• EveryCubEver

    Today’s Cubs Birthdays (December 2)

    By Rick Kaempfer
    In Today's Cub Birthday
    Dec 2nd, 2023

    ~Andre Rodgers 1934 (Cubs 1961-1964)
    Andre was the first player from the Bahamas to play in the big leagues. He was a great cricket player in his homeland who heard about baseball and came to America to give it a shot. It took him a few years to make it, but the talented athlete eventually played for the Giants, Cubs, and Pirates over an 11-year career. With the Cubs he took over the shortstop job when Ernie Banks was moved to first base. He and Ken Hubbs made a great double play combination. In 1962 they set a record (along with 1B Ernie) for most double plays in a season. His best year with the bat was probably his final year in a Cubs uniform, when Andre hit 12 homers. The Cubs traded him to the Pirates after the season because they had another shortstop in the pipeline ready to take over–Don Kessinger. (Photo: Topps 1964 Baseball Card)

    ~Johnny Welch 1906 (Cubs 1926-1931)
    Welch was a lefthanded pitcher who was on the Cubs for parts of four different seasons, but didn’t get a tremendous amount action in any of them. He appeared in a total of 15 games, 3 of which were starts. After leaving the Cubs he went to the Red Sox and had much more success in Boston.

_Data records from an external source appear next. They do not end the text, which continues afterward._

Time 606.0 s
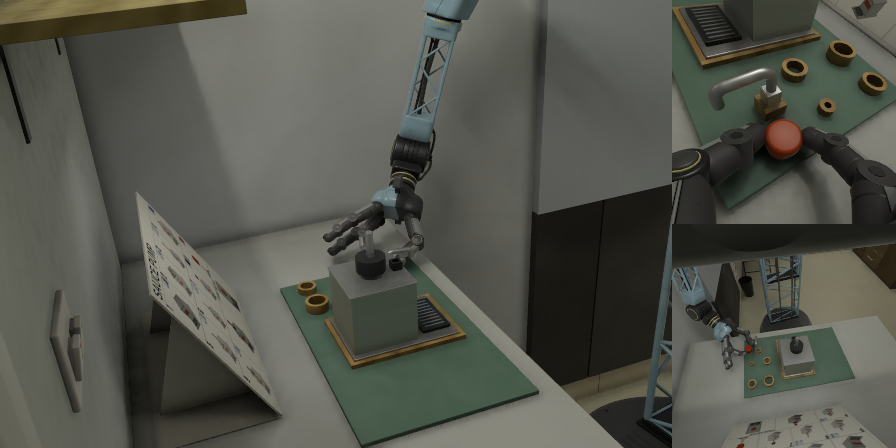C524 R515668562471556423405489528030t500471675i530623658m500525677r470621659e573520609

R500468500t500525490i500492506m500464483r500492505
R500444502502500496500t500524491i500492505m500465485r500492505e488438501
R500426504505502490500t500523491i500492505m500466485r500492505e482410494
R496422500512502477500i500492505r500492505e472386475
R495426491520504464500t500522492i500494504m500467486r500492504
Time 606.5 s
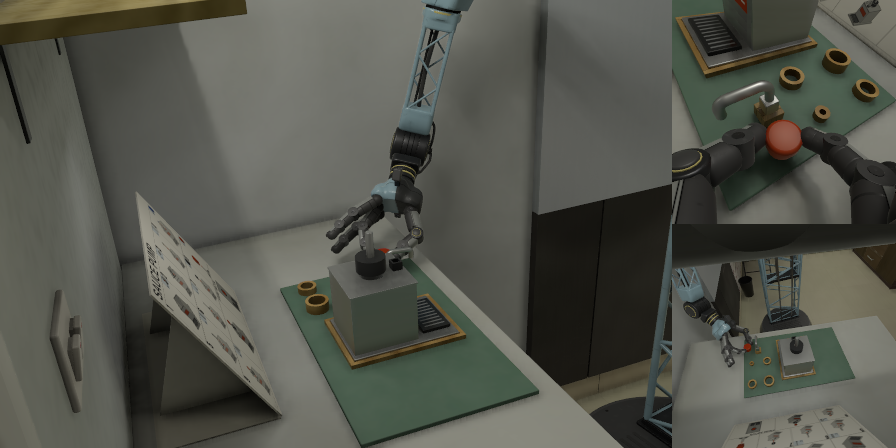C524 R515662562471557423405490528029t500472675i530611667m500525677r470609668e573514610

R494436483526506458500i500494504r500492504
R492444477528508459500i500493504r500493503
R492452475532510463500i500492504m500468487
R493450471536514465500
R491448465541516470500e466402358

He had two seasons of double-digit wins.

    ~Hal Leathers 1898 (Cubs 1920)
    Leathers was a scrappy little infielder (only 5’8″, 150 lbs) who played in the minor leagues for seven seasons, but did get one brief cup of coffee with the Cubs in 1920. He backed up Charlie Hollocher and Zeb Terry for the last few weeks of the season, and hit .304. Unfortunately, he also committed seven errors in only nine games, and that was it for Hal. He never got another chance in the big leagues.

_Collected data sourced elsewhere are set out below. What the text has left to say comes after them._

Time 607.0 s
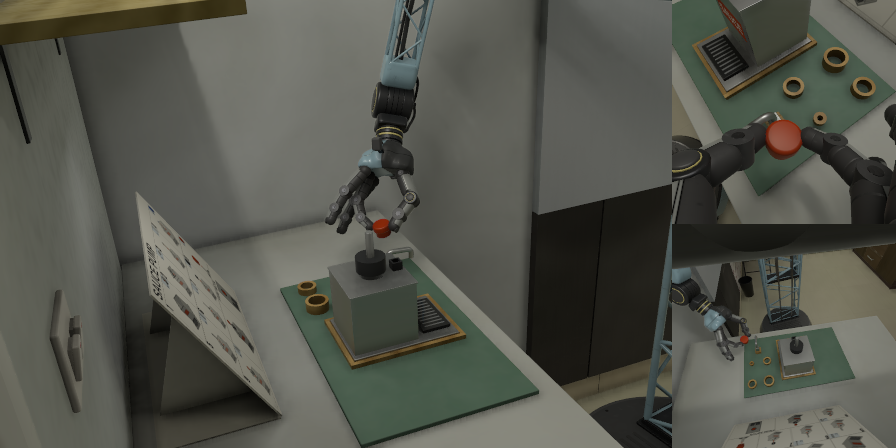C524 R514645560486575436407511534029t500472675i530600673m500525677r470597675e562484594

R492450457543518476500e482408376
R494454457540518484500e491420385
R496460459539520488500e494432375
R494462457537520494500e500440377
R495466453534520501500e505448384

    ~Art Jahn 1895 (Cubs 1925)
    Art was called up as 29-year-old rookie in the middle of the 1925 season, and was handed the starting left field job. He performed admirably–hitting .301 and fielding the position well. Unfortunately, he had no power at all (zero homers) and little speed (two stolen bases), and the Cubs had lots of options that were more traditionally equipped to play corner outfield. It took Art three more seasons to make it back up to the big leagues, but he did eventually play the Giants and the Phillies.